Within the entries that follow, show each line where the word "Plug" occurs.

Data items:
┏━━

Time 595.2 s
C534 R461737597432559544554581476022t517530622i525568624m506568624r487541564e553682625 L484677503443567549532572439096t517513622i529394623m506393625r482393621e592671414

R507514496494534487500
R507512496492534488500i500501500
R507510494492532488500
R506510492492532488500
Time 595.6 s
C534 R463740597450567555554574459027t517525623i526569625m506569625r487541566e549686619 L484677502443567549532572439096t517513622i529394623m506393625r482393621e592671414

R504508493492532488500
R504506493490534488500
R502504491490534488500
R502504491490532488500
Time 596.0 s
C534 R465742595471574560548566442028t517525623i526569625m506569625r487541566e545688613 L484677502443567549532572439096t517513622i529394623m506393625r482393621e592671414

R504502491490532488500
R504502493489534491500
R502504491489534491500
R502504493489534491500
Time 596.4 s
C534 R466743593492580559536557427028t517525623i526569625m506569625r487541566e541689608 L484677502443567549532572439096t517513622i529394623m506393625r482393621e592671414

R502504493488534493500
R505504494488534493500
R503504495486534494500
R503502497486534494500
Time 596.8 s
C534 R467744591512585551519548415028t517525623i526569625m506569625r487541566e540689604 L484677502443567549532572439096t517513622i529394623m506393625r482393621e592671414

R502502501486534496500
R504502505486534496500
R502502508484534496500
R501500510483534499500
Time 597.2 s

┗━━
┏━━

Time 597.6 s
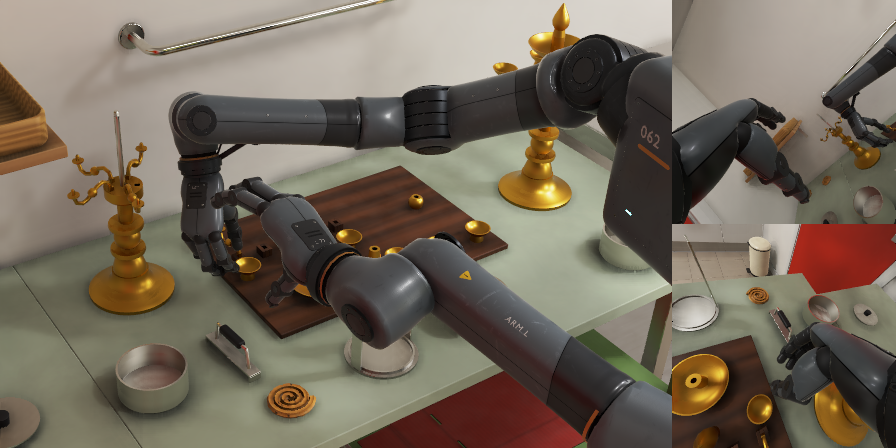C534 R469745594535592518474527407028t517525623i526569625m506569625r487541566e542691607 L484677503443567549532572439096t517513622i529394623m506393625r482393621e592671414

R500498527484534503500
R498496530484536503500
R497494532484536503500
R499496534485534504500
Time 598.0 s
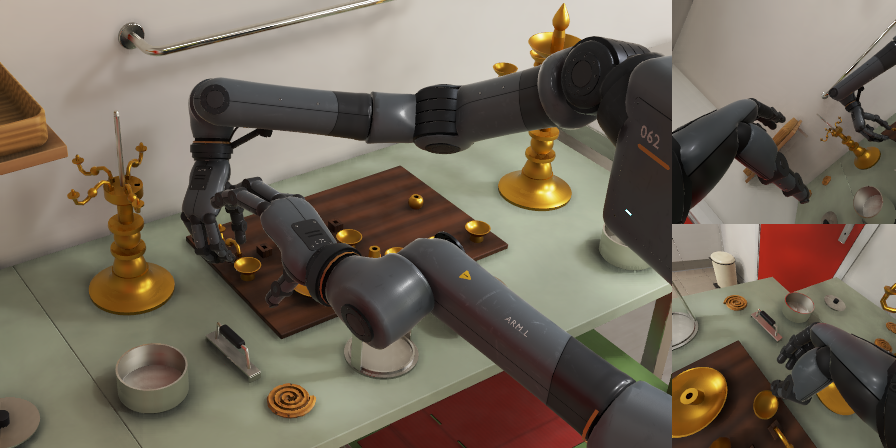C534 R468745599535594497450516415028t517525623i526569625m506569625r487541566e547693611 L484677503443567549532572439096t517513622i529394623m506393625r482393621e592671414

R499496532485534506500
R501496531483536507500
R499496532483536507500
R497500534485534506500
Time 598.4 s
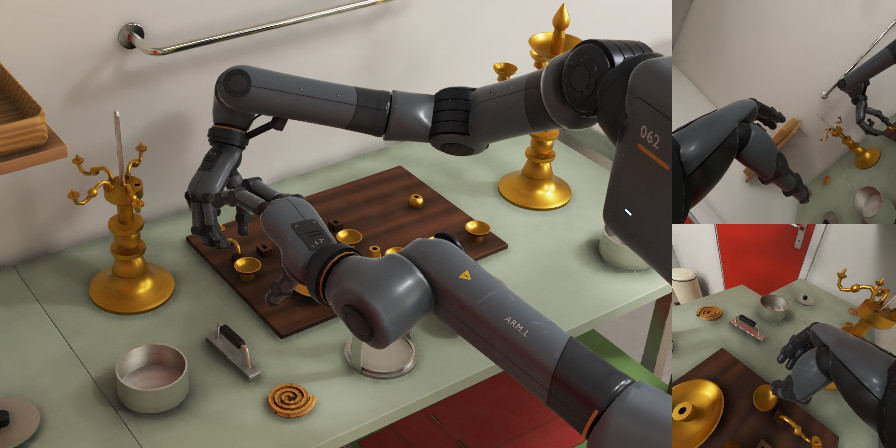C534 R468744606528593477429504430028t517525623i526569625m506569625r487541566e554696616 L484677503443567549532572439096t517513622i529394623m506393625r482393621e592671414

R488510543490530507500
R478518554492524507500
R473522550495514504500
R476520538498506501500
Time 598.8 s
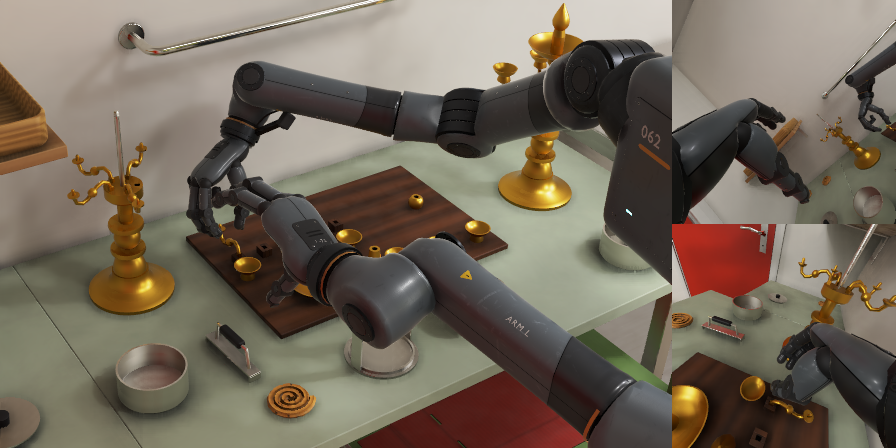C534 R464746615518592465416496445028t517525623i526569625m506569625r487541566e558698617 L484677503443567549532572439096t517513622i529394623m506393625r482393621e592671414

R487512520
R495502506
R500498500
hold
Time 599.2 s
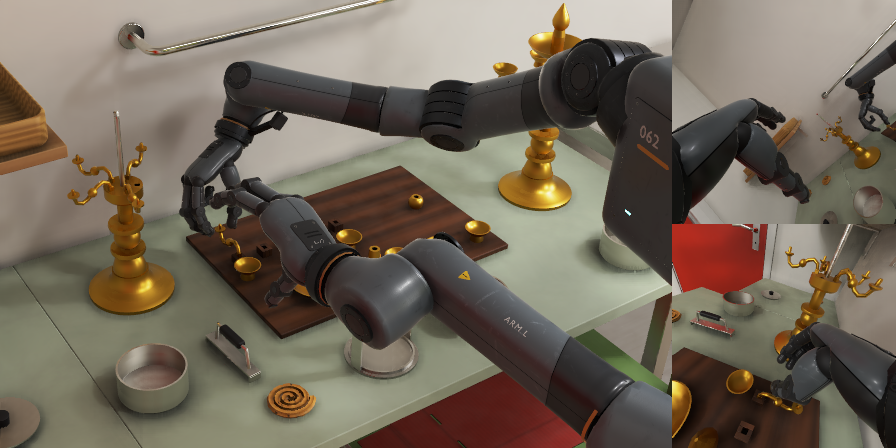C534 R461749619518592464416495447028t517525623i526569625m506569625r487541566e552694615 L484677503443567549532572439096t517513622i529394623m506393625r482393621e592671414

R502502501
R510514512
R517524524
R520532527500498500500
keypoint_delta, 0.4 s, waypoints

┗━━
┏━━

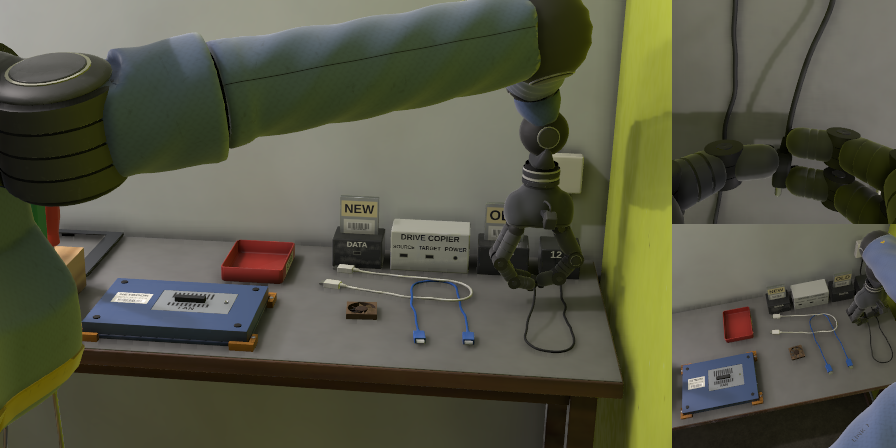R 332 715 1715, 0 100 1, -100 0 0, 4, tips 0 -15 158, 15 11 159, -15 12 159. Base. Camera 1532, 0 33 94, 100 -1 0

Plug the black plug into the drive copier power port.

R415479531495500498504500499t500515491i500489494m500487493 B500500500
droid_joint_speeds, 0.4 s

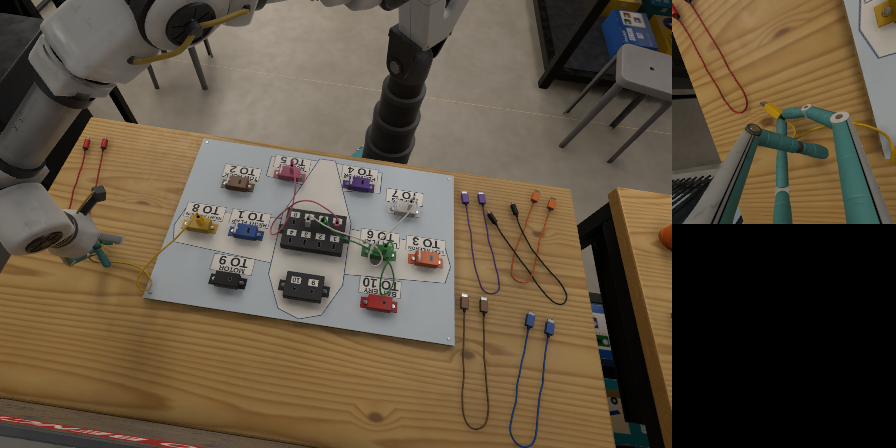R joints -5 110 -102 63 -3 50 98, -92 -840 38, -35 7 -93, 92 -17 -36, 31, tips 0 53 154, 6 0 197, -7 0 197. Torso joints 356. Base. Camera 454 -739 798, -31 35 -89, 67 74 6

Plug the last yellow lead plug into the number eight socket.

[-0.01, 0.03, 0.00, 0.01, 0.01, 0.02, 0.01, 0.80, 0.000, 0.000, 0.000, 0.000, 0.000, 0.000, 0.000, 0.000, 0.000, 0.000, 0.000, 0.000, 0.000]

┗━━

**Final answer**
Plug the black plug into the drive copier power port.
Plug the last yellow lead plug into the number eight socket.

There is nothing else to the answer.